It's one of those things you hope never happens – but in the unfortunate event of a workplace accident – what should you do?

Naturally your first priority is to look after the injured person and notify management. Try to interfere with the scene of the incident as little as possible, except to the extent necessary to save life, prevent harm or relieve the suffering of any other person.

Once any injuries have been treated and the area has been made safe, consider whether serious harm has occurred (this term is defined in the HSE Act). If it has, you must notify the Ministry of Business Innovation and Employment (MBIE) that an accident has occurred. You should also contact your insurance broker and record the incident in the company's accident register.

If the incident has resulted in serious harm, the Ministry will appoint an investigator to consider the surrounding circumstances and he or she is likely to visit the scene. It is important to get legal advice as early as possible during this stage; often people are in a state of shock and are feeling emotional about what's happened. It can sometimes be difficult to immediately identify the cause of an incident and statements made during these early stages may not always be accurate. Legal advisors will ensure that any statements made during this time (formal or informal) will not give rise to any prejudice later on.

The company should also conduct its own investigation to determine the cause of the incident. This can be done internally or by appointing an external health and safety consultant.

The role of the Ministry's investigator is to determine the cause of the incident, and to decide whether or not there has been a breach of the HSE Act. The investigator may request copies of any information such as company policies and manuals, take photographs, measurements, sketches or recordings to help determine the cause of the incident. An incident report will then be compiled and the investigator will recommend whether charges should be laid, or whether a prohibition order should be issued. Any charges must be laid within six months of the incident.

The report will be made available to the company and to any person who has suffered harm as a result of the incident. The requirements of both the Official Information Act 1982 and the Privacy Act 1993 will apply to the incident report.

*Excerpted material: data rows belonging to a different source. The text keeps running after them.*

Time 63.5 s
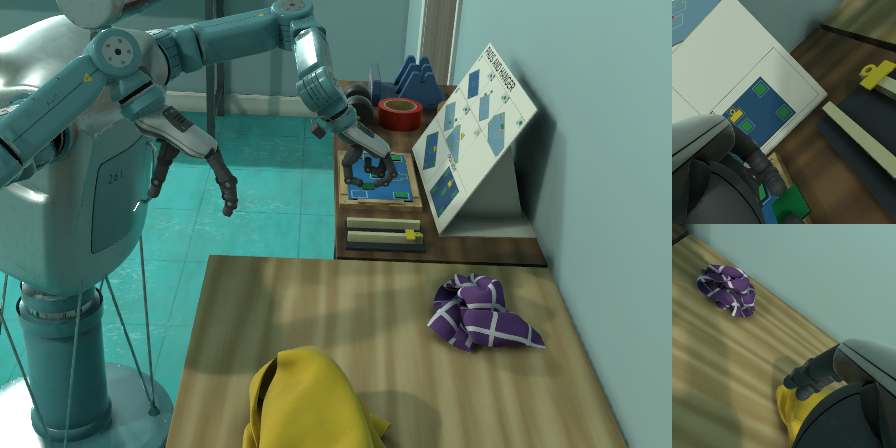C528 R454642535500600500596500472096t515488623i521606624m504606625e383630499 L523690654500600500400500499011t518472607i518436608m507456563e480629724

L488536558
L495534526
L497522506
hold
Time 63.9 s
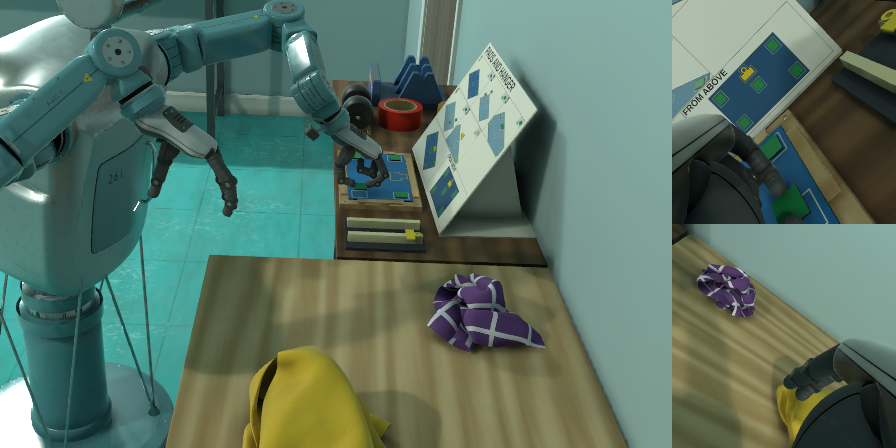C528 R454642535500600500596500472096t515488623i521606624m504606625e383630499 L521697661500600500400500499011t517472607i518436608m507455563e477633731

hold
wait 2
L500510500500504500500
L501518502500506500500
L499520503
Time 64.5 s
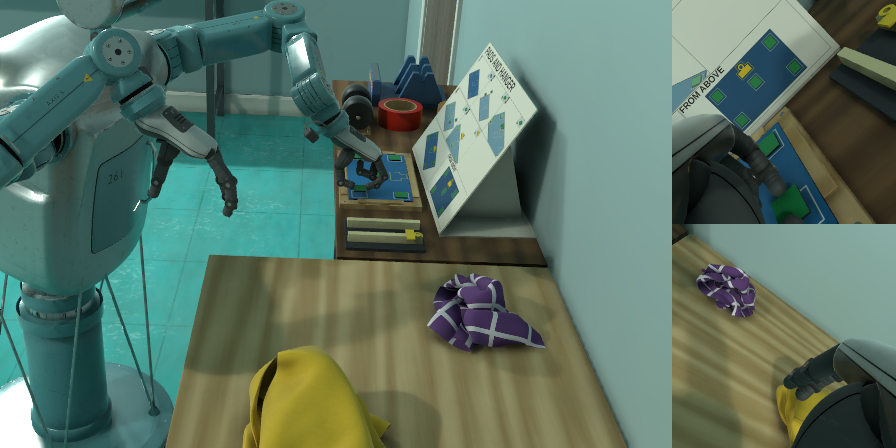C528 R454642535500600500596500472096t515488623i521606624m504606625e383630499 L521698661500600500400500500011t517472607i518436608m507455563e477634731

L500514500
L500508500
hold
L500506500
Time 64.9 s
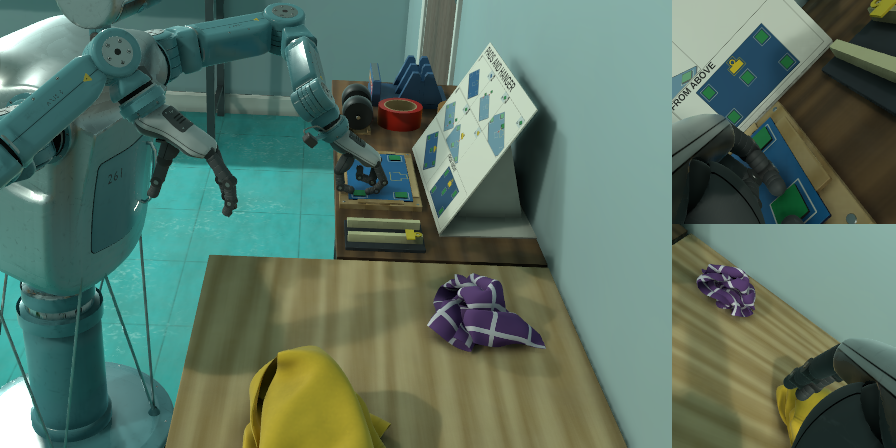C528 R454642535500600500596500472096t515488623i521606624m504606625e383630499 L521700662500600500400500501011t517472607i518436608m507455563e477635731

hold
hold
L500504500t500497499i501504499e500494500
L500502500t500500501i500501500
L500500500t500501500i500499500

During the process, the investigator will want to interview a representative of the company and any available witnesses to the incident. A company representative must be available to answer questions, but no employees or other witnesses are required to give a statement. Anyone who chooses to do so is entitled to have legal representation. Often interviews which are carried out as part of an investigation will be conducted under caution. This means that any evidence may be used against the company (or, in some cases, the individual) in Court. Even if the interview is not conducted under caution, it may still form part of the evidence. For this reason, anyone being interviewed should have legal representation.

The investigator will not treat anyone differently if they choose to have legal representation and it will not prejudice the process in any way. It is still possible to co-operate fully with the investigation, while also receiving legal advice.

In cases of serious harm, companies should consider offering EAP (Employee Assistance Programme) services to the victim, their family and affected employees. Where employees are unable to work, companies should consider topping up ACC payments and provide financial assistance to family where appropriate.

Undertaking these steps will not eliminate the risk of prosecution but will assist employees to remain at, or return to work and may be taken into account by the Court if charges are laid.

The content of this article is intended to provide a general guide to the subject matter. Specialist advice should be sought about your specific circumstances.